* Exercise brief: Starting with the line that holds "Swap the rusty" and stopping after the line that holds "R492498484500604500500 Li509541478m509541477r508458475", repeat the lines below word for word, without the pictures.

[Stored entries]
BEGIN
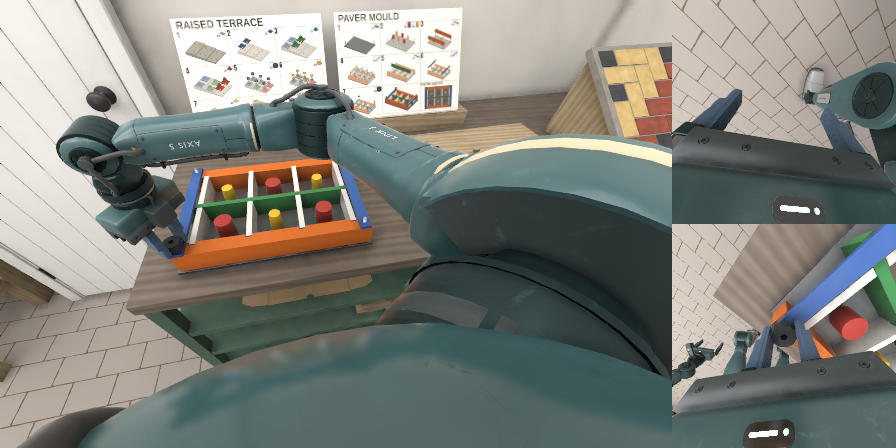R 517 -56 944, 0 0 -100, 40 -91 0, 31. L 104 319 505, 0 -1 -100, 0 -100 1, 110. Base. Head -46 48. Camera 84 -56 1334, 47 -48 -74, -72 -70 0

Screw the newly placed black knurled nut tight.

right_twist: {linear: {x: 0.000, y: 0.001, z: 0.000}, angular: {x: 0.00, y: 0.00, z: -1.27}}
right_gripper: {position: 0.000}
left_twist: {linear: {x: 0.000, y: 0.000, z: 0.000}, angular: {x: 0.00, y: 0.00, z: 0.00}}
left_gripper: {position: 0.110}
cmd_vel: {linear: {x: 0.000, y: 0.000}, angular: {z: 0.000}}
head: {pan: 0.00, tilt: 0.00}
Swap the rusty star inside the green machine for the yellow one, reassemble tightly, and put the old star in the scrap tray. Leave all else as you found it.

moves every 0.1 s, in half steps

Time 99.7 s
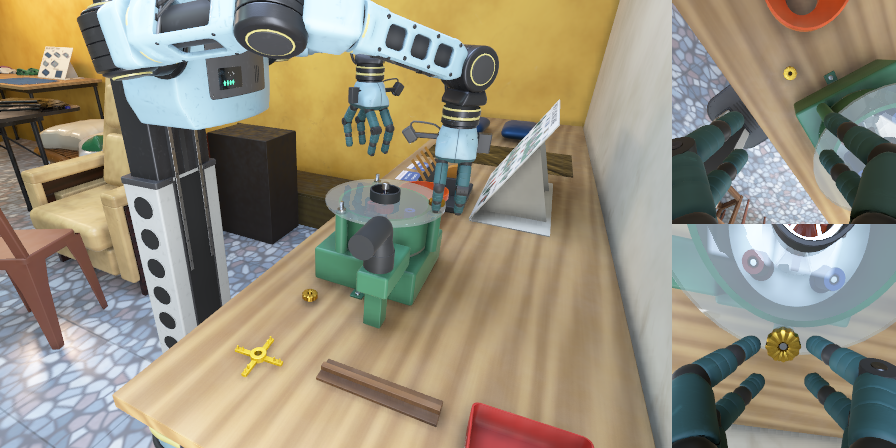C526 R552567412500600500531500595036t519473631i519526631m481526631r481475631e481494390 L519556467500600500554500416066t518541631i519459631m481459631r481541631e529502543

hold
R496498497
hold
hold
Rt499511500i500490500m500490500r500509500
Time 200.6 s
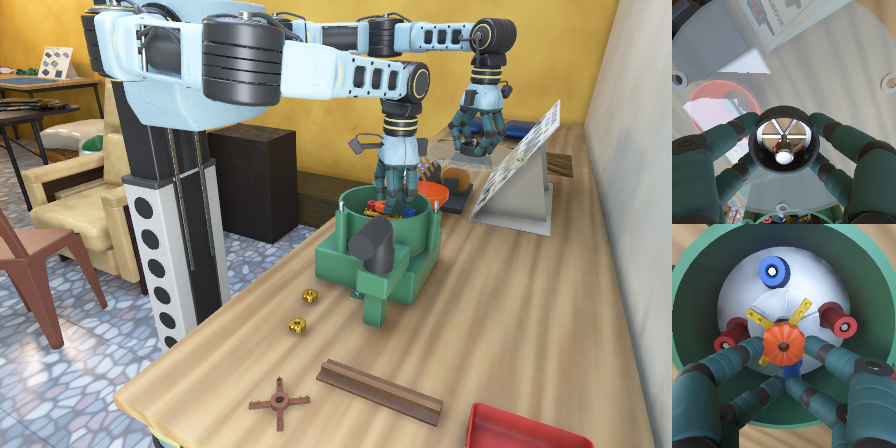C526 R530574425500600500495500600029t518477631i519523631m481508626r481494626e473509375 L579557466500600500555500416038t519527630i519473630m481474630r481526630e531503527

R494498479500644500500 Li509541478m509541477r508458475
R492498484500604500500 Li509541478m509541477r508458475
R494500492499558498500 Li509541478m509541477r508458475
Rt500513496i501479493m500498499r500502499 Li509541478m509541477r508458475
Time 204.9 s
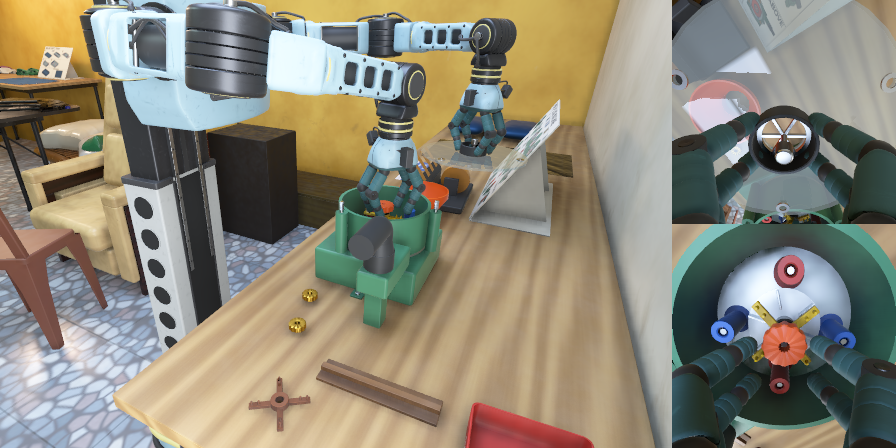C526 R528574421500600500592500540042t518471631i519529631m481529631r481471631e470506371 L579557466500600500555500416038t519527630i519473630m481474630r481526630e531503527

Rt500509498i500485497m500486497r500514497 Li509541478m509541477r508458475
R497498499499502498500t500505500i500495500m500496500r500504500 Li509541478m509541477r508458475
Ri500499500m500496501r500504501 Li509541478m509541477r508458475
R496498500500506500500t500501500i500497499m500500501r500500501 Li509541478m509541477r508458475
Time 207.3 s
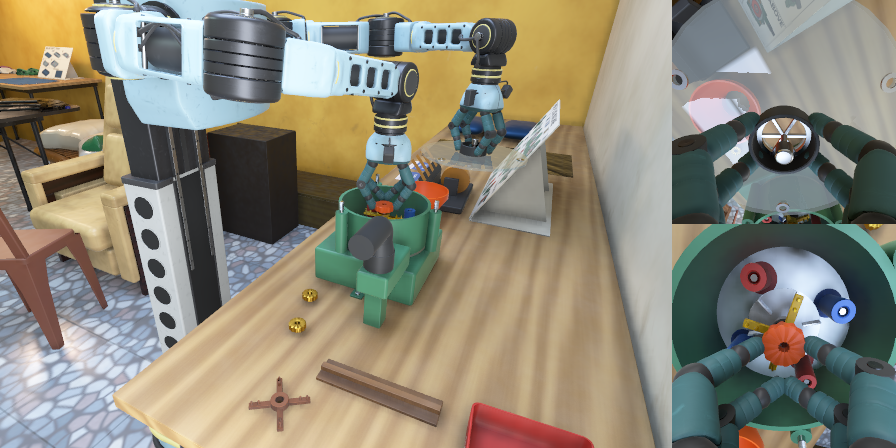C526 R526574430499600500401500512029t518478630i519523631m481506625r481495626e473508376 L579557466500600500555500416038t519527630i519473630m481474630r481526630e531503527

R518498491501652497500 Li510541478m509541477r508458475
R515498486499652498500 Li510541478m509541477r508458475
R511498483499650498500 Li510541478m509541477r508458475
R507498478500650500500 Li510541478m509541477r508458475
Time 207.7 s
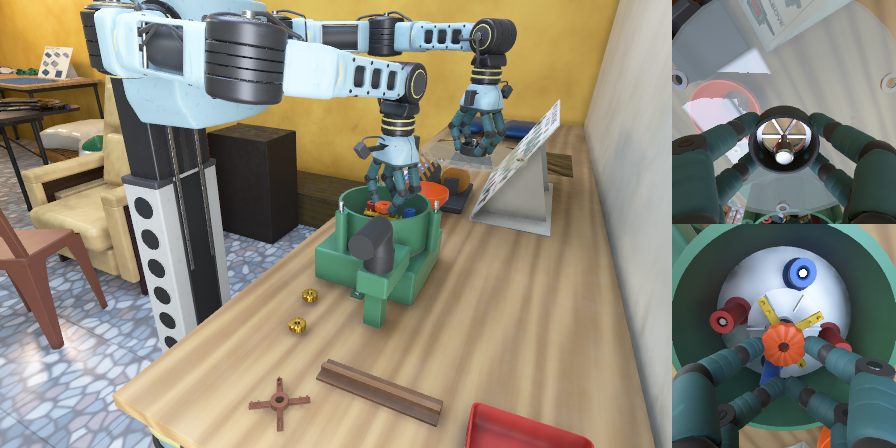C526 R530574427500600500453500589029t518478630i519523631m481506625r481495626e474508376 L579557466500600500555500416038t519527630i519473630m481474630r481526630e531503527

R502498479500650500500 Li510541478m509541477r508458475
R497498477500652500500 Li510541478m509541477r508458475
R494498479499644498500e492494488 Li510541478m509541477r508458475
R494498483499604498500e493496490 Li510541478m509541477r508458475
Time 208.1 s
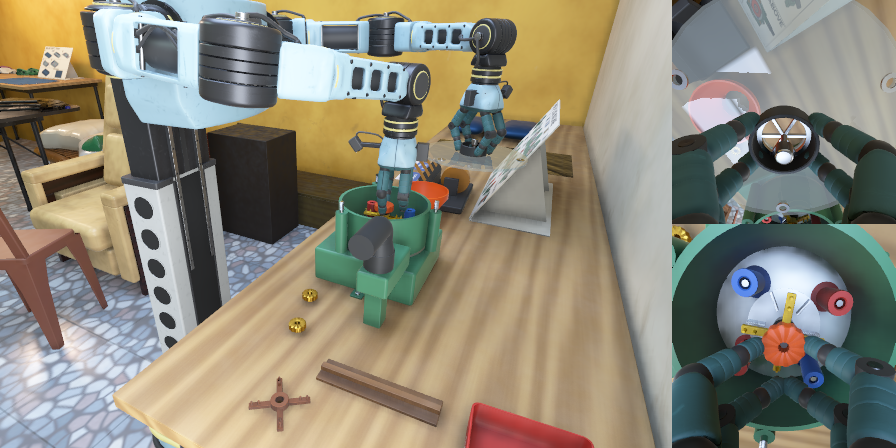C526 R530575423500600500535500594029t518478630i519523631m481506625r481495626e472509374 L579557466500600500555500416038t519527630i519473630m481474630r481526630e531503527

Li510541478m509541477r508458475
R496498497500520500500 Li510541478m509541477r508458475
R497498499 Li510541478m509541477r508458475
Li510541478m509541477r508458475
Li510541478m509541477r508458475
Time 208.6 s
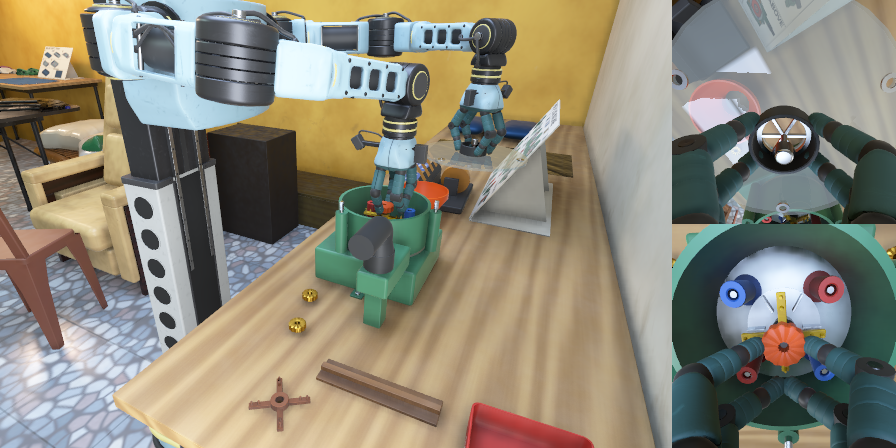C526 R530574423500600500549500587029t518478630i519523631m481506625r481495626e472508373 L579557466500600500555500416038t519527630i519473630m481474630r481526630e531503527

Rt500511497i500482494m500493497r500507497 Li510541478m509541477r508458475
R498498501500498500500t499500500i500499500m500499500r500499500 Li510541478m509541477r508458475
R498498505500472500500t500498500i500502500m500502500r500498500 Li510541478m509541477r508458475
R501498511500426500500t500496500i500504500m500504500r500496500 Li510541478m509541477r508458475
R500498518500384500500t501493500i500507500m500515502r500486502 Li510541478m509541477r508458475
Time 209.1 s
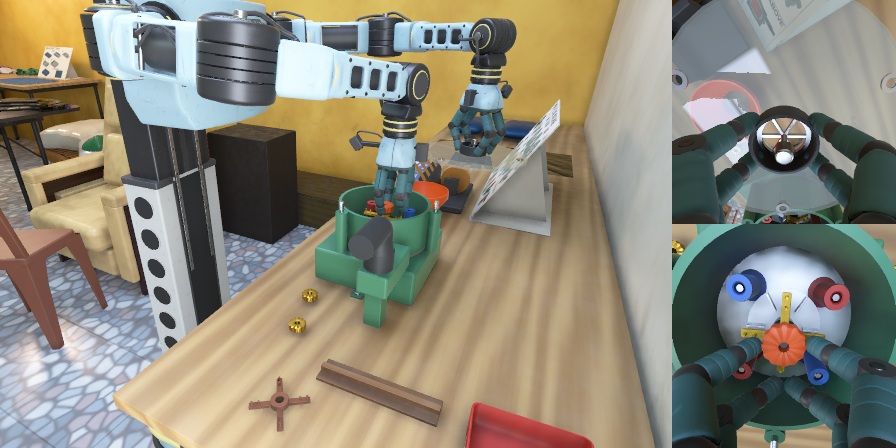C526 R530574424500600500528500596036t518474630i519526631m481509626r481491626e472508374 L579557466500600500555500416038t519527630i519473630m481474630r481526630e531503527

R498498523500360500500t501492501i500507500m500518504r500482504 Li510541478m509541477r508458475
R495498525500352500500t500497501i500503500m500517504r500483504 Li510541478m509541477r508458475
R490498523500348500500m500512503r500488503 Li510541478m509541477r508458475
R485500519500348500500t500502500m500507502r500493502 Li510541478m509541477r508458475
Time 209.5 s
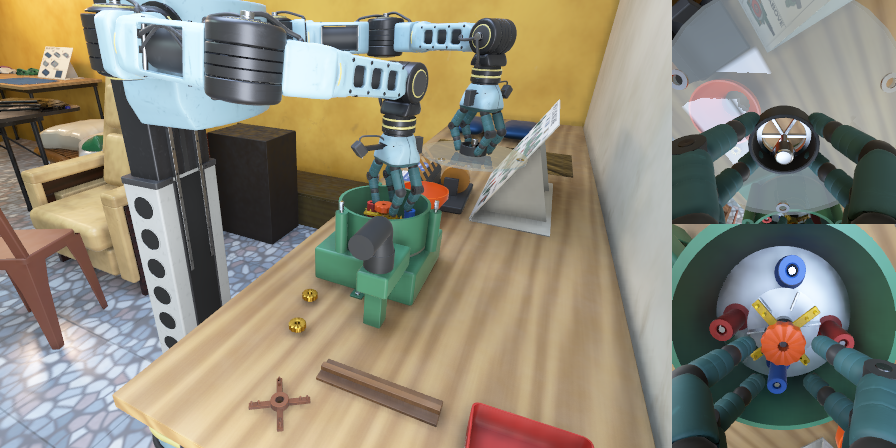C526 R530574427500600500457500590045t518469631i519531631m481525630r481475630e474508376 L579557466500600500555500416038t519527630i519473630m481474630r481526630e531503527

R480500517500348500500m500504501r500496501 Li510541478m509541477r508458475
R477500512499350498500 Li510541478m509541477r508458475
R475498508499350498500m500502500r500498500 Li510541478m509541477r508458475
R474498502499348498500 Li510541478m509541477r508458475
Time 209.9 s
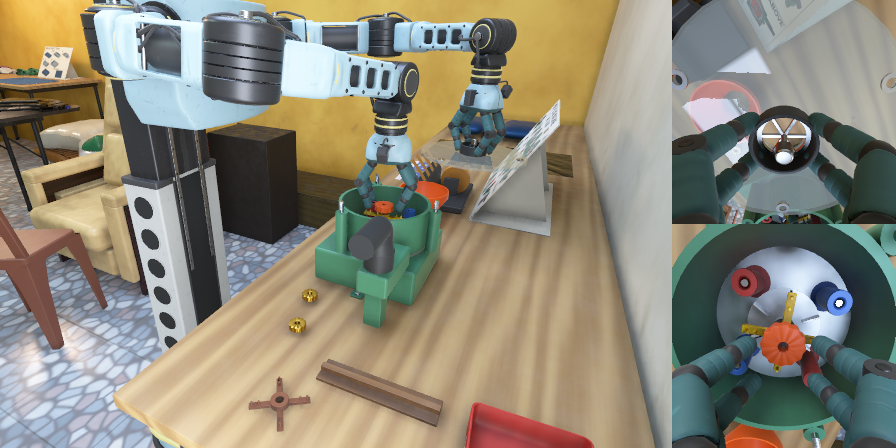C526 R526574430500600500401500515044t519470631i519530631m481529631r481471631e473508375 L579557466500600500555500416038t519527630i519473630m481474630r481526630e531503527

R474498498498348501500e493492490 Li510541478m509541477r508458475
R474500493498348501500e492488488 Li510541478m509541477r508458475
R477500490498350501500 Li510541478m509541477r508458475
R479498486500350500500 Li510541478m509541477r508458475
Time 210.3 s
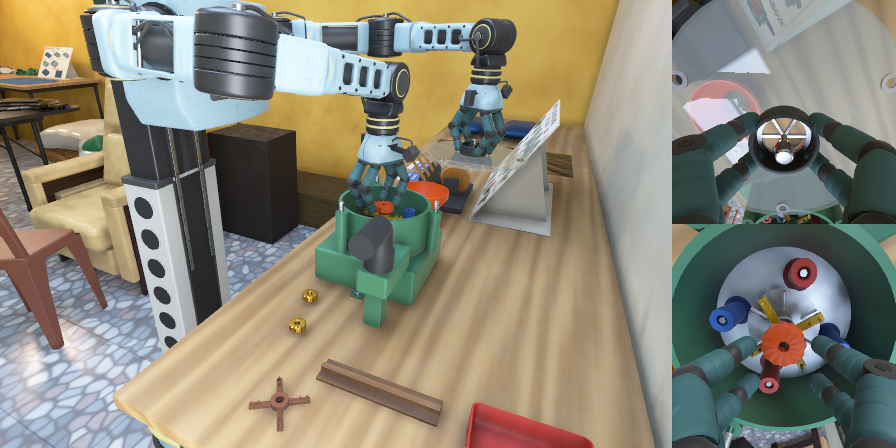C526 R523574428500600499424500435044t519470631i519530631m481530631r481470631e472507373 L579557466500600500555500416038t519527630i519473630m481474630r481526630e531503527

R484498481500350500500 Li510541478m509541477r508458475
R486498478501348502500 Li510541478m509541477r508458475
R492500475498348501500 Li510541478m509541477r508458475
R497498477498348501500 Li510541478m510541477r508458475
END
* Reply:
Swap the rusty star inside the green machine for the yellow one, reassemble tightly, and put the old star in the scrap tray. Leave all else as you found it.

moves every 0.1 s, in half steps

Time 99.7 s
C526 R552567412500600500531500595036t519473631i519526631m481526631r481475631e481494390 L519556467500600500554500416066t518541631i519459631m481459631r481541631e529502543

hold
R496498497
hold
hold
Rt499511500i500490500m500490500r500509500
Time 200.6 s
C526 R530574425500600500495500600029t518477631i519523631m481508626r481494626e473509375 L579557466500600500555500416038t519527630i519473630m481474630r481526630e531503527

R494498479500644500500 Li509541478m509541477r508458475
R492498484500604500500 Li509541478m509541477r508458475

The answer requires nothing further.